In 1939, Chitale founded the Chitale Group of industries by starting his first enterprise, Chitale Dairy. The brand quickly gained reputation for its quality after it expanded its reach after Raghunath Rao Chitale aka "Bhau Chitale" (son of B. G. Chitale) set up a shop in Mumbai, Maharashtra in partnership.

In 1946, the partnership came to an end and Raghunath Rao Chitale had to leave Mumbai. He then moved to Pune and along with his brother Narsinha started vending milk supplied to him from Bhilawadi in Palus, Maharashtra. The business became a success in the city and in the year 1950 he bought a 500 square feet shop where he set up a new enterprise, Chitale Bandhu Mithaiwale.

=== Introduction of Bakarwadi ===
Chitale Bandhu started the sale of bakarwadi in 1970. Due to the growth of demand, the enterprise installed machines to maintain the original shape and size of the bakarwadi.

In the early nineties, the sale of bakarwadi was around 300 kg a day. Currently, the enterprise sells about 3000 kg of the snack daily. Introduction of bakarwadi in Chitale Bandhu's shop increased the sales of the enterprise to a great extent. This growing demand for the new snack was fulfilled after Narsinha Chitale toured Japan in the 1970s. With the introduction of new technology, the enterprise adopted a semi-automatic production of bakarwadi in 1989.

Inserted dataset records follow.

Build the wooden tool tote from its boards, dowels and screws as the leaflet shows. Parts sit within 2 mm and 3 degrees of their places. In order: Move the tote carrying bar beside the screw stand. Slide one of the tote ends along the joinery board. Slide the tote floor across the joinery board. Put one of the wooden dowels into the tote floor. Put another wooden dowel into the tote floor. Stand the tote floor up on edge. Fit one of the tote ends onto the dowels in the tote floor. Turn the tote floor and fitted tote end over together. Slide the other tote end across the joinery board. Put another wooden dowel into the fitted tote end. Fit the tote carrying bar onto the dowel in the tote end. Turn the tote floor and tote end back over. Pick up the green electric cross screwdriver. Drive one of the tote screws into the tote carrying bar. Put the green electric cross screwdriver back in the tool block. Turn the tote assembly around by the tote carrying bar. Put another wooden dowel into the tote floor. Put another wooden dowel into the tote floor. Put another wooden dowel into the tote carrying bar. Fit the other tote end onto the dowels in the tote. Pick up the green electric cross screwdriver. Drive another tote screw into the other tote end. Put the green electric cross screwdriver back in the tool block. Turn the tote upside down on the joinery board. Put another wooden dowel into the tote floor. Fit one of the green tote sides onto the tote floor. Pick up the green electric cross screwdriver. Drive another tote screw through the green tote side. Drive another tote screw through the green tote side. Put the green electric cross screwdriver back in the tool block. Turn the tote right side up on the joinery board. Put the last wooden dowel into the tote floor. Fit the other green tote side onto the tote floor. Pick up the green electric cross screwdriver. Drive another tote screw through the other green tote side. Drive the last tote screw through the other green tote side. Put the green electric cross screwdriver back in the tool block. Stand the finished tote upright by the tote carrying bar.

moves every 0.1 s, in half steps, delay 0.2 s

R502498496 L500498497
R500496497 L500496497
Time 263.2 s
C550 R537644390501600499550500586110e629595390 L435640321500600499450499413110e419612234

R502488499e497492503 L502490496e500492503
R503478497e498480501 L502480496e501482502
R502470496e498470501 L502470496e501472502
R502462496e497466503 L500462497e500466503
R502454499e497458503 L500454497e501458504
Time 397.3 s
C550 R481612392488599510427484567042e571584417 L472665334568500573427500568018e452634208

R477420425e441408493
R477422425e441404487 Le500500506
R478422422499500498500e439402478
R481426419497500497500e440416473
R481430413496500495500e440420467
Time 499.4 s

In the following years Chitale Bandhu started opening multiple branches around Pune.

== Products ==

=== Snacks and namkeen ===
Chitale Bandhu has over 40 varieties of Namkeen sold at multiple outlets. Some of the common and widely sold Namkeen include: bakarwadi, chivda, farsan, gathi, papri chat, sev, and shankarpali. Chitale Bandhu also sells chaat products such as samosa and kachori.

==== Bakarwadi ====
Chitale Bandhu has been known for selling bakarwadi since the early 1970s. Although this snack was originally made in Gujarat, it gained popularity in Maharashtra when it was introduced. “In 1970, a person from Surat, Gujarat introduced Bhausaheb to the bakarwadi,” said Indraneel Chitale, one of Bhausaheb’s grandsons. It has been a part of traditional west Indian cooking, particularly Gujarati farsaan, for a long time. But without Bhausaheb Chitale and the rapid growth of India’s packaged food industry, bakarwadi may not have been as popular among Indians both in the country and abroad. Many sources, such as NDTV foods, believe that although the enterprise was performing well in the sweets sector, after the introduction of bakarwadi in the menu, its sales increased rapidly. NDTV foods also referred to this snack as a "bronzed snack". With the technological change, the organisation made the production of bakarwadi automatic, which allowed it to boost the production of bakarwadi. This increased the sale of bakarwadis from 300 kilos a day in 1970, to over 3000 kilos a day in 2012.

==== Shev ====
A large variety of shev is available at Chitale Bandhu, such as:

- Tikhat Jad (spicy and thick) Shev
- Sadhi (Normal-sized) Shev
- Zero-sized Shev
- Masala Shev
- Palak (Spinach) Shev
- Tomato Shev

==== Chivda ====
The enterprise has also been known for selling variety of chivda, such as:

- Poha (Flattened rice) Chivda
- Maka (Corn) Chivda
- Potato Chivda
- Namkeen Mix

=== Sweets ===
There are over 60 sweets on the menu of the enterprise. The sweets that are sold include: various types of halva (such as almond and pineapple flavour), burfi, sweet rolls, peda, Laddu and Jalebi (also pronounced as "Jilebi" ).

==== Burfi ====
A list of burfi which are sold at Chitale Bandhu include:

- Kaju Katali
- Anjir (Fig) Burfi
- Pista Burfi
- Malai Burfi

==== Rolls (sweet) ====
The enterprise has various flavours of roll which include: Gulkand, mango, anjir, and cashew-apple.

== Controversy ==

In 2017, the workers of Chitale Bandhu, went on a strike who demanded a hike in their salaries. Following the labor court's order, the workers returned to work on 1 October 2017. However, according to the workers, they were not given a professional treatment after re-joining. Many of them stated that they were made to sit idle in the working hours. One of the employee, Vandana Ughade, claimed that the doors of the workplace were also closed to confine the workers in. Indraneel Chitale, the owner of the enterprise in 2017, countered all the claims by stating that the workers were left idle because the production itself was low due to the preceding strike.